Gold prices in India remained steady, with the price per gram at 8,361.12 INR, slightly up from 8,358.71 INR the previous day. For tola, the price stood at 97,522.43 INR, compared to 97,496.98 INR previously.
Gold prices are based on international market rates, updated daily in line with local currency values. Key price statistics include 10 grams at 83,613.91 INR and a troy ounce at 260,053.80 INR.
Market movements included a drop in the US 10-year Treasury bond yield to 4.270%. Additionally, the US Dollar Index rose to 103.85, while the Producer Price Index for February increased 3.2% year-on-year.
Initial Jobless Claims decreased to 220K, better than expectations. The Atlanta Fed GDPNow model forecasts a -2.4% growth rate for Q1 2025, representing the first negative growth since the COVID-19 pandemic.
Gold historically serves as a store of value and is often viewed as a hedge against inflation and currency depreciation. Various factors, such as geopolitical events and interest rates, greatly influence its price movement.

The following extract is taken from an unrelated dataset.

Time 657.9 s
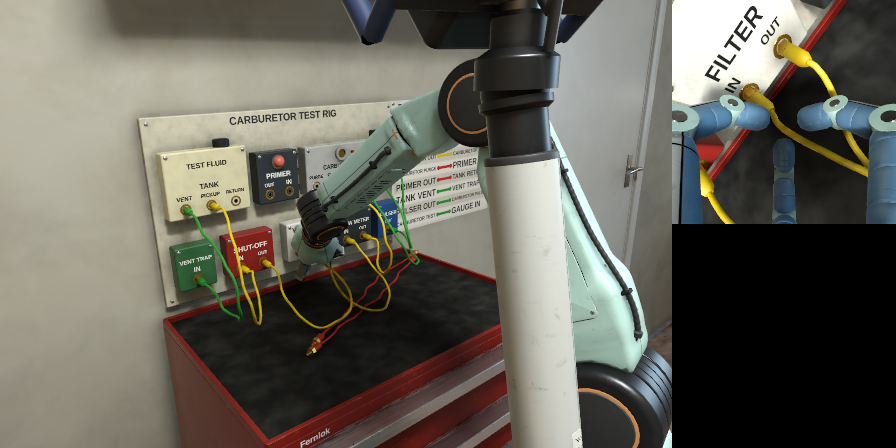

The gold market has remained rather stable, seeing only a marginal increase in pricing across various measurements. The cost per gram edged up slightly, while larger denominations, such as a tola, also showed minor upward adjustments. These movements reinforce the fact that gold pricing in India closely follows shifts in broader international markets, adjusted for fluctuations in local currency values.
Gold, being a globally traded commodity, derives its valuation from multiple external influences. While the current figures reflect minute changes, they indicate that prices are consistently reassessed in response to international benchmarks. The figure for 10 grams remains high, and the price for a full troy ounce has maintained a solid position.
Beyond the physical market, there have been notable shifts in other financial indicators that often correlate with gold’s valuation. Bond yields in the United States fell, with the 10-year Treasury retreating to 4.270%. This drop in yields can make non-yielding assets like gold comparatively more appealing. On the other hand, the US Dollar Index moved up to 103.85—a stronger dollar tends to dampen global gold prices, as it makes the metal more expensive when converted into other currencies.
The Producer Price Index data signalled a 3.2% year-on-year increase, indicating that underlying price pressures in the economy persist. Meanwhile, jobless claims fell to 220K, suggesting a tighter labour market. With the Atlanta Fed’s GDPNow model forecasting negative growth for the first quarter of next year, concerns are rising over potential economic weakness. If this projection holds, it would mark the first economic contraction on record since the early days of the pandemic.
Gold remains widely regarded as a hedge against inflation and currency depreciation. It is also sensitive to broader economic trends, particularly shifts in monetary policy and geopolitical uncertainty. Interest rates, in particular, hold a strong influence. If yields continue to decline or inflation remains persistent, demand for gold may rise. Conversely, a more resilient economy and sustained dollar strength could limit further upside.
Given these conditions, traders should be alert in the coming weeks. Bond movements, inflation data, and broader economic performance are all elements that weigh on gold prices. By assessing how these factors develop, opportunities can be identified, whether in taking positions or adjusting exposure.